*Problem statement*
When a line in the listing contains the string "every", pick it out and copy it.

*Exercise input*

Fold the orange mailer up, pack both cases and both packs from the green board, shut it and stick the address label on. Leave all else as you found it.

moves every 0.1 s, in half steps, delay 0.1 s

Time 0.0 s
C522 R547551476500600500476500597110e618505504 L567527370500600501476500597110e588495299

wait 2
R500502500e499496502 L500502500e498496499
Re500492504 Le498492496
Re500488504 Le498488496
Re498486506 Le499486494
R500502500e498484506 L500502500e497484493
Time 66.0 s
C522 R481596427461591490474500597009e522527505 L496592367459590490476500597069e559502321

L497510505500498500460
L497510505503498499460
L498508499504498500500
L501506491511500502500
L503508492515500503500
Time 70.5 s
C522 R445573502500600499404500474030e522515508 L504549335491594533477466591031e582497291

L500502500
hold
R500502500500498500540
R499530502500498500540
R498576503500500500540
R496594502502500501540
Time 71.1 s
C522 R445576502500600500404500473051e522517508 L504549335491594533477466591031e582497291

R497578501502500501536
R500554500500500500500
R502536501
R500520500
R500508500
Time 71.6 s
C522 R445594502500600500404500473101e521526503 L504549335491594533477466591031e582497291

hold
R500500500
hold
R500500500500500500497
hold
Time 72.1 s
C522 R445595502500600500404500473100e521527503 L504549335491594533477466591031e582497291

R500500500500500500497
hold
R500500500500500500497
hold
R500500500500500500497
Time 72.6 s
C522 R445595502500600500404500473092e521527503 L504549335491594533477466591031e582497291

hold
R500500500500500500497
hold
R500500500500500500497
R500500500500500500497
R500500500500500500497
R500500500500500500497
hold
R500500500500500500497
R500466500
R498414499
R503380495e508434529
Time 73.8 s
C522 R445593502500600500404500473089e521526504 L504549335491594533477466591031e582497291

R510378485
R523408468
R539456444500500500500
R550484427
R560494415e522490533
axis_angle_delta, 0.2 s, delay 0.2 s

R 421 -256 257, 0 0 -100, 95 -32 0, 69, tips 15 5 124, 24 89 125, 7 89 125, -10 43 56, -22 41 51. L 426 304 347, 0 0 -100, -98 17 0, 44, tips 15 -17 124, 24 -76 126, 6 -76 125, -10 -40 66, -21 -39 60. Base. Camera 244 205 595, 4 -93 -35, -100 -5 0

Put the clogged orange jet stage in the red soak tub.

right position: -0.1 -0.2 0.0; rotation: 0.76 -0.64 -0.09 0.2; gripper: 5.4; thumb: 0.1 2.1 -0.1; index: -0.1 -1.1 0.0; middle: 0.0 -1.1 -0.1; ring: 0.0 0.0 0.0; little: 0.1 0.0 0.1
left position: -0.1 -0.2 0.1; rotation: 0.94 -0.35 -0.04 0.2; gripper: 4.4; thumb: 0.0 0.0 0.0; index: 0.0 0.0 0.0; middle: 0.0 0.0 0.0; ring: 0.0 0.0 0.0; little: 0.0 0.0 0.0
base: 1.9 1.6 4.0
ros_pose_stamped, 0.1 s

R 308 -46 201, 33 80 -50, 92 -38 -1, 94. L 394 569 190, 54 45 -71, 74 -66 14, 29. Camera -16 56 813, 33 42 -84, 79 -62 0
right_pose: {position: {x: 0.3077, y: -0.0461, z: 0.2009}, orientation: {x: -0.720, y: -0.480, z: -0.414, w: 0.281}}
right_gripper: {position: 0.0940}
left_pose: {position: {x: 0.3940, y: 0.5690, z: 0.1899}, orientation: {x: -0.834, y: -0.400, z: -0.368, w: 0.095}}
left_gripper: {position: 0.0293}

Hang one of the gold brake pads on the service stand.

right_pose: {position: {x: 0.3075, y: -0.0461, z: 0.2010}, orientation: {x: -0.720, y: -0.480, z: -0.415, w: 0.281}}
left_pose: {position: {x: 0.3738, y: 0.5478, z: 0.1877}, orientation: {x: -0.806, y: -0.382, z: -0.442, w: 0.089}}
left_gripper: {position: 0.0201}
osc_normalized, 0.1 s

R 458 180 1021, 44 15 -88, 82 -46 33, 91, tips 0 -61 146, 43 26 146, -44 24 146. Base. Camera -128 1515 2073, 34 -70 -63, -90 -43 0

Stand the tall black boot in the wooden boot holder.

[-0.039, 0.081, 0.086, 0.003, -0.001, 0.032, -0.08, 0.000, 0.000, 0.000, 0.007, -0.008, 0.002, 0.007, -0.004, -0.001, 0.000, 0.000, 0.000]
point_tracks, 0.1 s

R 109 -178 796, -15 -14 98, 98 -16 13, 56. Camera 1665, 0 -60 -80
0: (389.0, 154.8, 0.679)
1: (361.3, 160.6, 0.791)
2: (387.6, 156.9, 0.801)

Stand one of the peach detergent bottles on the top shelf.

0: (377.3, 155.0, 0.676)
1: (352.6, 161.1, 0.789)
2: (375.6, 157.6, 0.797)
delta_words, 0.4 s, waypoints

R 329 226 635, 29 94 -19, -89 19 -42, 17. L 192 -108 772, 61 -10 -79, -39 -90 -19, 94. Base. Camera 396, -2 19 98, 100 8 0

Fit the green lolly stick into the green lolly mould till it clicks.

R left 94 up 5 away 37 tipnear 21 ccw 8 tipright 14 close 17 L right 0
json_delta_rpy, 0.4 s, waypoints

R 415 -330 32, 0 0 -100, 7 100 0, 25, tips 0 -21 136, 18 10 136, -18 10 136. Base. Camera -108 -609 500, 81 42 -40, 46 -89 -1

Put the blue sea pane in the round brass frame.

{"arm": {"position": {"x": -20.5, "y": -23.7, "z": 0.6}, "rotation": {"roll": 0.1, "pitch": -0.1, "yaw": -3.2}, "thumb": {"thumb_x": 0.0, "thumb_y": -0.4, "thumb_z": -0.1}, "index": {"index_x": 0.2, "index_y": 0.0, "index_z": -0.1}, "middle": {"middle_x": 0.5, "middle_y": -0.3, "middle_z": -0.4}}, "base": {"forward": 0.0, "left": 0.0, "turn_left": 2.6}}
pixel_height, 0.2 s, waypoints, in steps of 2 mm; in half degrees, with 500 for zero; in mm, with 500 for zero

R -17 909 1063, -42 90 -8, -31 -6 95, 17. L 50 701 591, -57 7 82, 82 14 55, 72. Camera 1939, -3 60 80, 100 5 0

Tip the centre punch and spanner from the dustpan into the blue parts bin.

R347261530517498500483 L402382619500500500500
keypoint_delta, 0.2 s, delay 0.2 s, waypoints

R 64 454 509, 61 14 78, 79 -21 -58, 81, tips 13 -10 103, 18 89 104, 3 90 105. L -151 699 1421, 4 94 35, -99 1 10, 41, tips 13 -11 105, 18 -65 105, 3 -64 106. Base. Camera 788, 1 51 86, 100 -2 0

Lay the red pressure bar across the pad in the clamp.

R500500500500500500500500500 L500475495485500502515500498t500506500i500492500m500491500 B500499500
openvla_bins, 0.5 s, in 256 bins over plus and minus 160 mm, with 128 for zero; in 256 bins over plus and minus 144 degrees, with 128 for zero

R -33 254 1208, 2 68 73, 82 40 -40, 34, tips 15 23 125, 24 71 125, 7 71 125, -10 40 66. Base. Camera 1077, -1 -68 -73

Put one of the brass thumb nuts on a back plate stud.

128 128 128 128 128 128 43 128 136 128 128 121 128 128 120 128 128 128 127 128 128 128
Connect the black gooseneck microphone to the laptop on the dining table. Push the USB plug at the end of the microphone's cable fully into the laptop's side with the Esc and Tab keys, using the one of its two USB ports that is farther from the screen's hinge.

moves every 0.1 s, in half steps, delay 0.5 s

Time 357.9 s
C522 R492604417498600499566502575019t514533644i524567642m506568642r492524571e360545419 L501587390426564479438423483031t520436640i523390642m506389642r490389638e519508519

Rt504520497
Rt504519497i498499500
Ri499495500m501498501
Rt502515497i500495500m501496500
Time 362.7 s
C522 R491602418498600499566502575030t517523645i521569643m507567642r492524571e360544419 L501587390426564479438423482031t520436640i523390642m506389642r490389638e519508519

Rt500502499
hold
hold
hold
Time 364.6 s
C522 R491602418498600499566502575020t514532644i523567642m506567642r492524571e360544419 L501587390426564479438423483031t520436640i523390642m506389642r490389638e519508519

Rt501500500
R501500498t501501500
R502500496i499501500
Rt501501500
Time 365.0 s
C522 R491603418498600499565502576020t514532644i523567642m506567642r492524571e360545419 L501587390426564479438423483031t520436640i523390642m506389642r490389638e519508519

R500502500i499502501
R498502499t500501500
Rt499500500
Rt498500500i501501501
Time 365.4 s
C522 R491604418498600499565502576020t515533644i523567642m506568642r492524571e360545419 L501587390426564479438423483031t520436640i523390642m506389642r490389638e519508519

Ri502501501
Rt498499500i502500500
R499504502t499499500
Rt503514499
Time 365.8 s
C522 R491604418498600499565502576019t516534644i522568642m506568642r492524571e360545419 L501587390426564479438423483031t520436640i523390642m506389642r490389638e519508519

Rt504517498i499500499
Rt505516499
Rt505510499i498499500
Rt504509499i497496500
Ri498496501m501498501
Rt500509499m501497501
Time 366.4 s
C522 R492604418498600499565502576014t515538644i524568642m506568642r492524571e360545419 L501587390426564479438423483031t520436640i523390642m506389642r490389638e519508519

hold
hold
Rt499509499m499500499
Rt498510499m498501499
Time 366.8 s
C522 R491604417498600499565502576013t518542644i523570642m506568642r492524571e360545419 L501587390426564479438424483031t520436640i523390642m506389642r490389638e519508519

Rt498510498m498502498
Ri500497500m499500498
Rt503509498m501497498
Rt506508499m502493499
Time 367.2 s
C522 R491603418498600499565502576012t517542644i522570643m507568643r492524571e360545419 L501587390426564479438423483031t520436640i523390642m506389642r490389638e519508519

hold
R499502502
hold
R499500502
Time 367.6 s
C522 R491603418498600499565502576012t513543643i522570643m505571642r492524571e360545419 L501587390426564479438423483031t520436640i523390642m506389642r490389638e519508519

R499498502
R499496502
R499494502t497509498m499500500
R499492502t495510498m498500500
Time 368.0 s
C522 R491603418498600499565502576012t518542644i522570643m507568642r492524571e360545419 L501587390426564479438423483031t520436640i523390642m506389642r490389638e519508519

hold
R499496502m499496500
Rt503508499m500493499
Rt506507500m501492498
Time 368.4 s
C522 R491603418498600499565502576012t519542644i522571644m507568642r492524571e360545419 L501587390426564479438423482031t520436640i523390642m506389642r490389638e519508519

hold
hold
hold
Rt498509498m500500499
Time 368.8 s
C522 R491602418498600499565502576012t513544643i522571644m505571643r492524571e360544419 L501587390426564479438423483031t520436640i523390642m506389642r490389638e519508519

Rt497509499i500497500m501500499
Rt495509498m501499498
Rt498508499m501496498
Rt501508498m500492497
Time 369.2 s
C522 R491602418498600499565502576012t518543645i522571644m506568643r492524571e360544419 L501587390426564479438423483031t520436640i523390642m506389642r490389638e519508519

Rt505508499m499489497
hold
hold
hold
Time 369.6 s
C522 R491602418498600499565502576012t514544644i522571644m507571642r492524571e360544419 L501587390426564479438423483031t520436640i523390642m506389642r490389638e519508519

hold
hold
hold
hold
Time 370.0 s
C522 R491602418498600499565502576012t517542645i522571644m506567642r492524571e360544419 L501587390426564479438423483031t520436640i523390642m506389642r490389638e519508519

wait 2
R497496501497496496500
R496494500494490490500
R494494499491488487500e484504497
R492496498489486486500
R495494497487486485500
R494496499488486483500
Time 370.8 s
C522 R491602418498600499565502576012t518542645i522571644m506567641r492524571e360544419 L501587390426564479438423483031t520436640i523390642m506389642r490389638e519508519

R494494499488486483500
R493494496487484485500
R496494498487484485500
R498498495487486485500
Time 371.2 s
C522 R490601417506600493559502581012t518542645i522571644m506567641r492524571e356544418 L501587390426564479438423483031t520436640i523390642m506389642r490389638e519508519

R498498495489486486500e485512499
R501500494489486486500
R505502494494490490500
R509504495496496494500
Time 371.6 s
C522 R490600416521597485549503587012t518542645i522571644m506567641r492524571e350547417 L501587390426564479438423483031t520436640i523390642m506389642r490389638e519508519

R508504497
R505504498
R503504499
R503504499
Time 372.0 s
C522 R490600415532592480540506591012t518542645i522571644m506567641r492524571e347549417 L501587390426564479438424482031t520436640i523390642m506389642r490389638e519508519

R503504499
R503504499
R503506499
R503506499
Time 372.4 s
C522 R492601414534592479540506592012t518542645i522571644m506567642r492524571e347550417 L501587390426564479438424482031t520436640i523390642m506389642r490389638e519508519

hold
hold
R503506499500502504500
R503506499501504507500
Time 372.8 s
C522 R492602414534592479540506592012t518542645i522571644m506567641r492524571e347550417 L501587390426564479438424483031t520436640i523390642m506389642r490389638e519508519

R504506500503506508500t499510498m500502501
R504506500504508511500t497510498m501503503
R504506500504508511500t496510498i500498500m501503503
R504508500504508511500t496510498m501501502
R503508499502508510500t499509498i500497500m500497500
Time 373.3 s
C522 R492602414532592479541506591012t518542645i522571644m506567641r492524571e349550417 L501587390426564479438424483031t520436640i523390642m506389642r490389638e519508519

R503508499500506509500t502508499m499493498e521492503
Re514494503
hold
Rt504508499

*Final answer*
moves every 0.1 s, in half steps, delay 0.1 s
moves every 0.1 s, in half steps, delay 0.5 s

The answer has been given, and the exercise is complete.